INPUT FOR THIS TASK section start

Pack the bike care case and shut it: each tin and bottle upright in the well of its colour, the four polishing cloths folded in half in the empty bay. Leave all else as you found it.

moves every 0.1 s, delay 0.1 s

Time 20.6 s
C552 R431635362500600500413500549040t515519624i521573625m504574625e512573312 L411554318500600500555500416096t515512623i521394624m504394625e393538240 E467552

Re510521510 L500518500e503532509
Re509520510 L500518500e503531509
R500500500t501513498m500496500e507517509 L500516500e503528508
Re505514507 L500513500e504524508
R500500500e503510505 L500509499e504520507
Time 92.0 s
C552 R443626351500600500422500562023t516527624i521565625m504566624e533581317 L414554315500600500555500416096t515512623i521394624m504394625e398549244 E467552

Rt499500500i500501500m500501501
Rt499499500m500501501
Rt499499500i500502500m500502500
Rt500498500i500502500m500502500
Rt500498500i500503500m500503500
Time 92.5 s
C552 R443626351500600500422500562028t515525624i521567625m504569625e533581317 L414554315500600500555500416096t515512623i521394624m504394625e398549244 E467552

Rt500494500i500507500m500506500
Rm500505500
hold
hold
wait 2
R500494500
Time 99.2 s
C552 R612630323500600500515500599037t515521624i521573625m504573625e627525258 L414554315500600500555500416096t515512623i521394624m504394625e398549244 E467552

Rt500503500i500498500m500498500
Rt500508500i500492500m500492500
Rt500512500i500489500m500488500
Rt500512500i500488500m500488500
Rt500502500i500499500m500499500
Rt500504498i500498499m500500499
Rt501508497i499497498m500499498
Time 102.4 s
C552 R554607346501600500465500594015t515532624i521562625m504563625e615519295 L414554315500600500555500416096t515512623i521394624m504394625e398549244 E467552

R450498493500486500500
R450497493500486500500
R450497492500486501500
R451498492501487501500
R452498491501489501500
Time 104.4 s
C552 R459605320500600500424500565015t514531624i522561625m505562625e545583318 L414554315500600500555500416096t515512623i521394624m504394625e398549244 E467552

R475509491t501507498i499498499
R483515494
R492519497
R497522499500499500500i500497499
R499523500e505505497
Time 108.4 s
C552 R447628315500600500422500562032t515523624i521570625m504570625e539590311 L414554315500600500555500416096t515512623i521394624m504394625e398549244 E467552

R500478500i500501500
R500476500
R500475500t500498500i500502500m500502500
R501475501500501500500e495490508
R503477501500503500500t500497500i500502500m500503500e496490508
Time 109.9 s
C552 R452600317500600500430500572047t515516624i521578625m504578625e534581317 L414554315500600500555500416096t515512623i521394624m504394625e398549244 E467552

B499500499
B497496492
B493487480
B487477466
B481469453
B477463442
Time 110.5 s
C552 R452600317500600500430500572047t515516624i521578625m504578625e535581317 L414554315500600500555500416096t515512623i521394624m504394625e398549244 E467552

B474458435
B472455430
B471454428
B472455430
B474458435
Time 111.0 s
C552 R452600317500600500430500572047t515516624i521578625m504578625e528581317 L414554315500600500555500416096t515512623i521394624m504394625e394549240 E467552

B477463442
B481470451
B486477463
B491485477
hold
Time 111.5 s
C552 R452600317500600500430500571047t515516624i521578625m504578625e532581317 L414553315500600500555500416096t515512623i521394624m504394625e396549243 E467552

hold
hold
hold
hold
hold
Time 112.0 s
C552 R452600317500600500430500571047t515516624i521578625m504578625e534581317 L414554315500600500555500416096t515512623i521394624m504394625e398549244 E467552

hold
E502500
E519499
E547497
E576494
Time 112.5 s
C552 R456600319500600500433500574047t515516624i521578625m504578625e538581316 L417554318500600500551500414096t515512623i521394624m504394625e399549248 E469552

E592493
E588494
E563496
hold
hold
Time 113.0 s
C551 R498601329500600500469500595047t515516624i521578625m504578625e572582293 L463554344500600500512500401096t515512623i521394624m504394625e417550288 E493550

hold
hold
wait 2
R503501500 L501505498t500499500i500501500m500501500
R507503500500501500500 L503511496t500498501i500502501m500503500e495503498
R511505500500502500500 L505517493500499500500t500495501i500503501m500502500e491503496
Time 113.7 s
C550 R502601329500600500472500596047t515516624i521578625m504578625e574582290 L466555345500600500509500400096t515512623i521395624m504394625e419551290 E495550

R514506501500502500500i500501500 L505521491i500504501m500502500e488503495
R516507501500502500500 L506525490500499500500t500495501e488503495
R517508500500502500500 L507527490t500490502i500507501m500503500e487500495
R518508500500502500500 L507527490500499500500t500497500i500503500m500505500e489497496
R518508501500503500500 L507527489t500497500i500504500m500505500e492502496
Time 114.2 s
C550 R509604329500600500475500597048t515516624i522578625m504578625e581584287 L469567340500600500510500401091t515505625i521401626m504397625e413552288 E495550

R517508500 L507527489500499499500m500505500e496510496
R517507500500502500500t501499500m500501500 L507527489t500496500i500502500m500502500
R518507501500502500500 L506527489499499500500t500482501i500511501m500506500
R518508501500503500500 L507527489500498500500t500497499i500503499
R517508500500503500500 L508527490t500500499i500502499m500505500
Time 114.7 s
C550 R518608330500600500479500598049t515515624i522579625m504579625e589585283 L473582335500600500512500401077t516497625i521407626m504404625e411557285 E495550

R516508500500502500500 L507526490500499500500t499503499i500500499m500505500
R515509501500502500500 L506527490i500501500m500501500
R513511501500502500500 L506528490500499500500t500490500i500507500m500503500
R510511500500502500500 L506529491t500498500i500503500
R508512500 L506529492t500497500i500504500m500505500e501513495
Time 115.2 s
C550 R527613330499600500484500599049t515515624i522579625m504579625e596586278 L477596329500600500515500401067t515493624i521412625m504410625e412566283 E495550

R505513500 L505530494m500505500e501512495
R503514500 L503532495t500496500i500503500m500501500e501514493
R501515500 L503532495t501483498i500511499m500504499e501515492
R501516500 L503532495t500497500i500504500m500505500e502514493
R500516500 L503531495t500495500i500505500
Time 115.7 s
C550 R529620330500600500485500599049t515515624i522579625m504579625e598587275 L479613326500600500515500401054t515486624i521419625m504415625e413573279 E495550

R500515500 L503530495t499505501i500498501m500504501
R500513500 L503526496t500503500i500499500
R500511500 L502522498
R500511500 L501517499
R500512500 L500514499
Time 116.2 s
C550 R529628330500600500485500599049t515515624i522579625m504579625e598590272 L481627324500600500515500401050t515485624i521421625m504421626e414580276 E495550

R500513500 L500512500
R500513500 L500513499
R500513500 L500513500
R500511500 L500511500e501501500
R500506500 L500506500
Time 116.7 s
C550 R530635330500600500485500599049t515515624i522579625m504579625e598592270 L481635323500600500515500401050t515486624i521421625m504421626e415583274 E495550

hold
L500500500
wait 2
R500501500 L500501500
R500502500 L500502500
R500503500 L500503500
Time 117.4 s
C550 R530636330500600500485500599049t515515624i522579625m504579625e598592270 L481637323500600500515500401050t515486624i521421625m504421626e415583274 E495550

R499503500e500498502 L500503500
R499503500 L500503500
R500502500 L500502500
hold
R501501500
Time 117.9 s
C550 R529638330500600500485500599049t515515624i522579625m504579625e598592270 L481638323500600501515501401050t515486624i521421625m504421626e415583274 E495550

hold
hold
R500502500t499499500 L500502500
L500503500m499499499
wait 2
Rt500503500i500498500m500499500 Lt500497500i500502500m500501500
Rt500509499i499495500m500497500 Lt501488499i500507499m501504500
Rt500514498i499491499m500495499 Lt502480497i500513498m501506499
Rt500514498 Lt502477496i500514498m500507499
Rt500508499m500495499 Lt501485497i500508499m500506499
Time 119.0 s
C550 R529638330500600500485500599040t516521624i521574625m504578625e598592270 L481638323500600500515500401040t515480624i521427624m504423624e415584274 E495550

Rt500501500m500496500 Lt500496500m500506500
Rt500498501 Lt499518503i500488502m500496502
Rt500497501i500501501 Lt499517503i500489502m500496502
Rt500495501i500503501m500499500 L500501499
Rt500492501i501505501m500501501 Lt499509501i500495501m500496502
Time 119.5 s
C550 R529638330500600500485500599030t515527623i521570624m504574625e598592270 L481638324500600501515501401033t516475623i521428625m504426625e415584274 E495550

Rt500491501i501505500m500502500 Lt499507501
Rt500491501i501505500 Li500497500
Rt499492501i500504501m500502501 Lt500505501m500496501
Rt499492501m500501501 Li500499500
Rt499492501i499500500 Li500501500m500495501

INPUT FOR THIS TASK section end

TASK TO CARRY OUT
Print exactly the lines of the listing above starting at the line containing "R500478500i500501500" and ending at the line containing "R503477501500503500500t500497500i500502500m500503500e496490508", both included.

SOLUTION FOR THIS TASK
R500478500i500501500
R500476500
R500475500t500498500i500502500m500502500
R501475501500501500500e495490508
R503477501500503500500t500497500i500502500m500503500e496490508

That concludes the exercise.